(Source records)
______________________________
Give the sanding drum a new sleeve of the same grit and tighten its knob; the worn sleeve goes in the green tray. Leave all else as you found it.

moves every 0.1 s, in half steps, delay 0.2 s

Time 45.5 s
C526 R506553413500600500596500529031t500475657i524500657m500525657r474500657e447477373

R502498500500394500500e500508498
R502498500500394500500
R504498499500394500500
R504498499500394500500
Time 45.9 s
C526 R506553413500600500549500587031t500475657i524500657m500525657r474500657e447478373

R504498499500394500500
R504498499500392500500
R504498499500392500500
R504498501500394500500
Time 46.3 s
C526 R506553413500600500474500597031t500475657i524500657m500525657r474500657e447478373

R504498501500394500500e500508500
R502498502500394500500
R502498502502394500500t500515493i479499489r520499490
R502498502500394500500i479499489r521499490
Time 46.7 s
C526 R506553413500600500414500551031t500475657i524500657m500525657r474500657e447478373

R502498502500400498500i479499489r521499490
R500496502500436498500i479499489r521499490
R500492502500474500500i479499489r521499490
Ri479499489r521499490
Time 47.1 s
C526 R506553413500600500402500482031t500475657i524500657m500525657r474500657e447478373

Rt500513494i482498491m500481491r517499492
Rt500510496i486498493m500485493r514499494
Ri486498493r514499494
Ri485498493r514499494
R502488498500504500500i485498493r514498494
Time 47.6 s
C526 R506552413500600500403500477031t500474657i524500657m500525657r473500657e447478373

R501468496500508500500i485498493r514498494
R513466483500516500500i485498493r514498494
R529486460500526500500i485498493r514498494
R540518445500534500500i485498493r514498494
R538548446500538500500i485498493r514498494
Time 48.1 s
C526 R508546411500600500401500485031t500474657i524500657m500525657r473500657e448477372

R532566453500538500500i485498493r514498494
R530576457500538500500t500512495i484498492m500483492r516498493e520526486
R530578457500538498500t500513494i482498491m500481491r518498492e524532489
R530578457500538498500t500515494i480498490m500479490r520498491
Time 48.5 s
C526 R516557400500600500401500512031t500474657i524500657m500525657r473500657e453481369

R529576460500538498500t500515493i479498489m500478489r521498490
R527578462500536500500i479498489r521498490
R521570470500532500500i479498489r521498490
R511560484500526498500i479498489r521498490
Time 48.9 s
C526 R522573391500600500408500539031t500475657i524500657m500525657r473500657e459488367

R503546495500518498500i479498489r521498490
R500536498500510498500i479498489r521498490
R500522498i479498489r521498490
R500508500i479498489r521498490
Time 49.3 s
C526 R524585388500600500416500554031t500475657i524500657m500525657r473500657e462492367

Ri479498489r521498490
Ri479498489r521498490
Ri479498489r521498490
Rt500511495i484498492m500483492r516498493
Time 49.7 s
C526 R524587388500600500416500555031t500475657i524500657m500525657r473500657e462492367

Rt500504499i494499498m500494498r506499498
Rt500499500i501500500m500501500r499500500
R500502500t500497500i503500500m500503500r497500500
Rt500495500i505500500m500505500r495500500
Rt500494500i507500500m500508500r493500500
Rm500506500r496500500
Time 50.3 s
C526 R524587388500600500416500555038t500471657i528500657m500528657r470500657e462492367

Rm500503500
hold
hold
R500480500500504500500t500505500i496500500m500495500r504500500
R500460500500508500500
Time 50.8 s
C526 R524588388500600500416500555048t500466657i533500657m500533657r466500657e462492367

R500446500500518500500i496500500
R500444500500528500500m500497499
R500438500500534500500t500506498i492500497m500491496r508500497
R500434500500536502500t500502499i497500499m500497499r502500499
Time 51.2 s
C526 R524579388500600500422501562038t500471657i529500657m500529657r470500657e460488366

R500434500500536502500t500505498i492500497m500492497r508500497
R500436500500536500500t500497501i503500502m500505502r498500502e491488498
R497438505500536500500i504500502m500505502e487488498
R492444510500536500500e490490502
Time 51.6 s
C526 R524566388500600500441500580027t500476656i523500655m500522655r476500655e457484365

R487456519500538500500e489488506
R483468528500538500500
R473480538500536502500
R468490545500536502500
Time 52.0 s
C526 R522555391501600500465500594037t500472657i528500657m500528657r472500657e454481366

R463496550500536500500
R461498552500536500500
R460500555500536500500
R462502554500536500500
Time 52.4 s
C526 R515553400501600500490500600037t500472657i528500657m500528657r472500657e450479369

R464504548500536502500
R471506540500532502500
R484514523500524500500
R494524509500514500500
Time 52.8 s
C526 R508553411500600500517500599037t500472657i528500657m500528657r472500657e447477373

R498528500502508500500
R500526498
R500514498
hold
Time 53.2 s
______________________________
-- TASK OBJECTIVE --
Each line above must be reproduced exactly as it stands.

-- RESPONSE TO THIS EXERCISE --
Give the sanding drum a new sleeve of the same grit and tighten its knob; the worn sleeve goes in the green tray. Leave all else as you found it.

moves every 0.1 s, in half steps, delay 0.2 s

Time 45.5 s
C526 R506553413500600500596500529031t500475657i524500657m500525657r474500657e447477373

R502498500500394500500e500508498
R502498500500394500500
R504498499500394500500
R504498499500394500500
Time 45.9 s
C526 R506553413500600500549500587031t500475657i524500657m500525657r474500657e447478373

R504498499500394500500
R504498499500392500500
R504498499500392500500
R504498501500394500500
Time 46.3 s
C526 R506553413500600500474500597031t500475657i524500657m500525657r474500657e447478373

R504498501500394500500e500508500
R502498502500394500500
R502498502502394500500t500515493i479499489r520499490
R502498502500394500500i479499489r521499490
Time 46.7 s
C526 R506553413500600500414500551031t500475657i524500657m500525657r474500657e447478373

R502498502500400498500i479499489r521499490
R500496502500436498500i479499489r521499490
R500492502500474500500i479499489r521499490
Ri479499489r521499490
Time 47.1 s
C526 R506553413500600500402500482031t500475657i524500657m500525657r474500657e447478373

Rt500513494i482498491m500481491r517499492
Rt500510496i486498493m500485493r514499494
Ri486498493r514499494
Ri485498493r514499494
R502488498500504500500i485498493r514498494
Time 47.6 s
C526 R506552413500600500403500477031t500474657i524500657m500525657r473500657e447478373

R501468496500508500500i485498493r514498494
R513466483500516500500i485498493r514498494
R529486460500526500500i485498493r514498494
R540518445500534500500i485498493r514498494
R538548446500538500500i485498493r514498494
Time 48.1 s
C526 R508546411500600500401500485031t500474657i524500657m500525657r473500657e448477372

R532566453500538500500i485498493r514498494
R530576457500538500500t500512495i484498492m500483492r516498493e520526486
R530578457500538498500t500513494i482498491m500481491r518498492e524532489
R530578457500538498500t500515494i480498490m500479490r520498491
Time 48.5 s
C526 R516557400500600500401500512031t500474657i524500657m500525657r473500657e453481369

R529576460500538498500t500515493i479498489m500478489r521498490
R527578462500536500500i479498489r521498490
R521570470500532500500i479498489r521498490
R511560484500526498500i479498489r521498490
Time 48.9 s
C526 R522573391500600500408500539031t500475657i524500657m500525657r473500657e459488367

R503546495500518498500i479498489r521498490
R500536498500510498500i479498489r521498490
R500522498i479498489r521498490
R500508500i479498489r521498490
Time 49.3 s
C526 R524585388500600500416500554031t500475657i524500657m500525657r473500657e462492367

Ri479498489r521498490
Ri479498489r521498490
Ri479498489r521498490
Rt500511495i484498492m500483492r516498493
Time 49.7 s
C526 R524587388500600500416500555031t500475657i524500657m500525657r473500657e462492367

Rt500504499i494499498m500494498r506499498
Rt500499500i501500500m500501500r499500500
R500502500t500497500i503500500m500503500r497500500
Rt500495500i505500500m500505500r495500500
Rt500494500i507500500m500508500r493500500
Rm500506500r496500500
Time 50.3 s
C526 R524587388500600500416500555038t500471657i528500657m500528657r470500657e462492367

Rm500503500
hold
hold
R500480500500504500500t500505500i496500500m500495500r504500500
R500460500500508500500
Time 50.8 s
C526 R524588388500600500416500555048t500466657i533500657m500533657r466500657e462492367

R500446500500518500500i496500500
R500444500500528500500m500497499
R500438500500534500500t500506498i492500497m500491496r508500497
R500434500500536502500t500502499i497500499m500497499r502500499
Time 51.2 s
C526 R524579388500600500422501562038t500471657i529500657m500529657r470500657e460488366

R500434500500536502500t500505498i492500497m500492497r508500497
R500436500500536500500t500497501i503500502m500505502r498500502e491488498
R497438505500536500500i504500502m500505502e487488498
R492444510500536500500e490490502
Time 51.6 s
C526 R524566388500600500441500580027t500476656i523500655m500522655r476500655e457484365

R487456519500538500500e489488506
R483468528500538500500
R473480538500536502500
R468490545500536502500
Time 52.0 s
C526 R522555391501600500465500594037t500472657i528500657m500528657r472500657e454481366

R463496550500536500500
R461498552500536500500
R460500555500536500500
R462502554500536500500
Time 52.4 s
C526 R515553400501600500490500600037t500472657i528500657m500528657r472500657e450479369

R464504548500536502500
R471506540500532502500
R484514523500524500500
R494524509500514500500
Time 52.8 s
C526 R508553411500600500517500599037t500472657i528500657m500528657r472500657e447477373

R498528500502508500500
R500526498
R500514498
hold
Time 53.2 s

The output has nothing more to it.